Mais il lui fallait poursuivre l'hallucinant récit.

– Il y a une certaine volupté à être lâche lorsque toute sa vie on a lutté pour dominer les démons de la peur, reprit-il. Je ne le cèlerai point... Que vous dire ?... Comment décrire le lâche soulagement que j'éprouvais à me retrouver en vie et à voir s'éloigner le spectre sinistre des souffrances inhumaines. Peu m'importait le mépris dont ils m'accablaient tous, les vivants et les morts, les bourreaux et les victimes, les amis ou les ennemis...

« J'avais entendu les chefs discuter de me livrer aux femmes et aux enfants, ce qui était réservé aux guerriers pleutres faisant montre de pusillanimité devant la mort et le poteau du supplice, et croyez que ces petites créatures innocentes aux ongles aigus ne s'y entendaient pas moins que leurs époux, pères et frères pour vous faire mourir un couard dans des douleurs innommables.

« Mais cette solution humiliante fut jugée encore trop honorable pour moi qui avais amené sur la compagnie une honte sans précédent.

« Dieu merci, me dis-je, en devinant le verdict.

« À demi évanoui après cette crise, je restai étendu, le front dans la poussière. J'aurais embrassé la terre vivante. Je l'aurais mangée.

« Ils me relevèrent brutalement. Les yeux d'Outtaké étaient deux lames coupantes.

« – N'espère rien de moi, me dit-il. Je ne te ferai pas le bienfait de te tuer d'un coup de tomahawk comme tu le souhaites. Tu usurperais le titre de martyr auprès de tes frères. Et cela, je ne te l'accorderai pas non plus. Tu es trop vil, et tu m'as blessé par ta conduite, moi qui t'honorais.
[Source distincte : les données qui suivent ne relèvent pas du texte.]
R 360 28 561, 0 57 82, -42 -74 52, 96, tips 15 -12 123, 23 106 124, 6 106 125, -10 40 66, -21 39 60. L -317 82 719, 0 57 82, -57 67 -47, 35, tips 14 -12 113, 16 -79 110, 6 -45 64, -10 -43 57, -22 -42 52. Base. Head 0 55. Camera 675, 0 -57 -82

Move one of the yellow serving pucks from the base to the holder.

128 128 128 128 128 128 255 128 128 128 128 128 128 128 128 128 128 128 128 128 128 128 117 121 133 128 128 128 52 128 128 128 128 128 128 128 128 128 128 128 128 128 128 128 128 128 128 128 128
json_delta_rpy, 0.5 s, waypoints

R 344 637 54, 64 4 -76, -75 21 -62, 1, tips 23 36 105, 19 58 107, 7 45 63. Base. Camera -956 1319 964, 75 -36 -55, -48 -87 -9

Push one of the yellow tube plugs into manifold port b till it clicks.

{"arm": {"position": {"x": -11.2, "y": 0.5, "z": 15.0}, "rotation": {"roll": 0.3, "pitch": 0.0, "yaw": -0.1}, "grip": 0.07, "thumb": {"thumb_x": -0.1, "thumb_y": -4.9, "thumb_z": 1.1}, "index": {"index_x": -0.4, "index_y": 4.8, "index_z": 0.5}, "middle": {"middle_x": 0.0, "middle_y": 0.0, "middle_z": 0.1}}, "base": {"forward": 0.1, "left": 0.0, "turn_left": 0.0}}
Tu nous fais non seulement douter de la grandeur de ton Dieu, mais de son existence.

« Rien ne m'atteignait plus de leur mépris, même si on me jeta ensuite comme une ordure aux pieds d'une vieille femme pour être son serviteur et remplacer le fils qu'elle avait perdu à la guerre. Cette perte la laissait sans personne pour lui apporter du gibier et accomplir les corvées que son âge ne lui permettait plus d'effectuer.
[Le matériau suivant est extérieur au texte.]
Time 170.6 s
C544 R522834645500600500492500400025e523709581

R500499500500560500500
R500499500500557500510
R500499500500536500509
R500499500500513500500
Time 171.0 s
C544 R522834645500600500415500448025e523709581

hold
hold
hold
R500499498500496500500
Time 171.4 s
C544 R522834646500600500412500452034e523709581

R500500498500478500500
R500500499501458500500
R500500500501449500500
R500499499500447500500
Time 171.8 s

« Ma patronne me rouait de coups... d'autant plus que j'étais fort maladroit, peu robuste, et elle était de la part de ses compagnes l'objet de moqueries et de plaisanteries perpétuelles, car jamais n'avait-on vu une femme de village nantie d'un prisonnier qui s'était montré aussi lâche devant la mort, aussi répugnant dans ses supplications. La honte rejaillissait sur elle.

« – Comment tu as pu me faire cela, me disait-elle, toi qui représentais mon fils ?
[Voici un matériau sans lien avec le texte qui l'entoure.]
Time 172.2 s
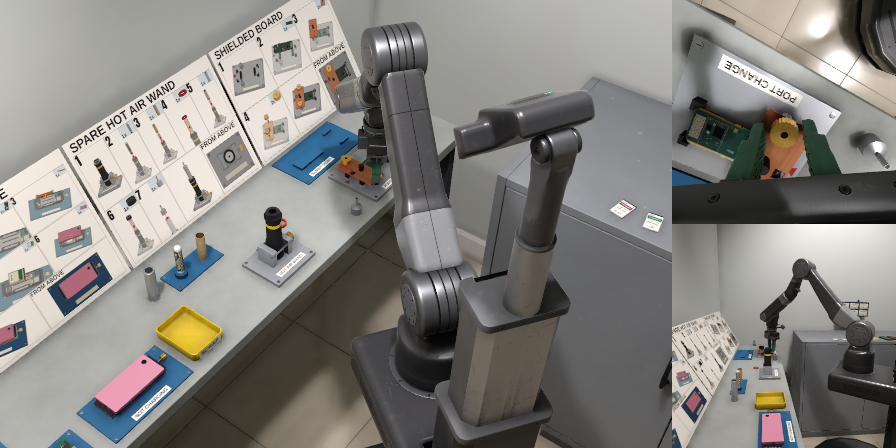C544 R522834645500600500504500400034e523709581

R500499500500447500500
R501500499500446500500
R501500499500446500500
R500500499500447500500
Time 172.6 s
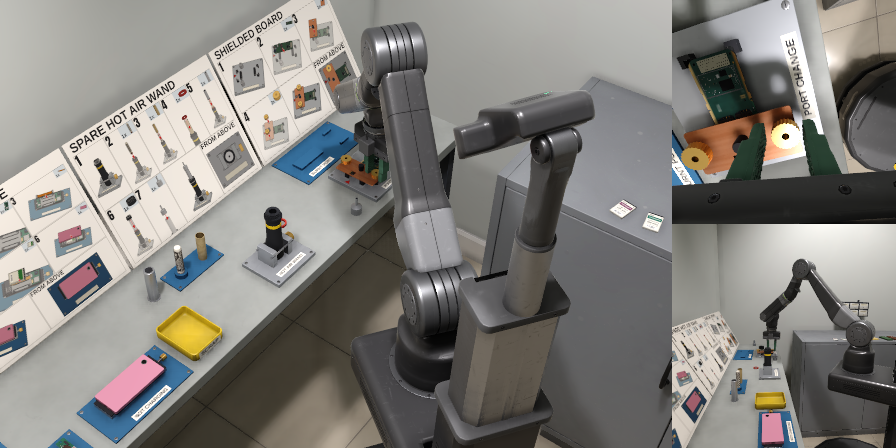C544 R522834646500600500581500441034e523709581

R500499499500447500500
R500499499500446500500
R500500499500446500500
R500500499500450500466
« J'essayais de lui faire remarquer qu'au moment de ces événements je ne lui avais pas encore été donné comme esclave. Mais pour elle, cette répartition du temps n'était qu'amusette...

« Pour certaines choses, chez les Indiens, il n'y a pas d'avant et il n'y a pas d'après. Elle nous confondait son fils et moi, s'appuyant sur la certitude qui s'établit peu à peu que j'étais son fils ou sa réincarnation et c'était très fâcheux pour elle. Alors je lui rappelais que son fils, précisément, était mort très courageusement, torturé pendant au moins six heures par les Hurons de M. de L'Aubignières. Mais cela ne la consolait pas, car elle avait vu en songe que j'étais son fils et que mon attitude à moi devant les « Principaux » des Cinq-Nations l'avait déshonorée. Or, vous savez que les songes ont pour les Indiens une priorité absolue sur la réalité des faits.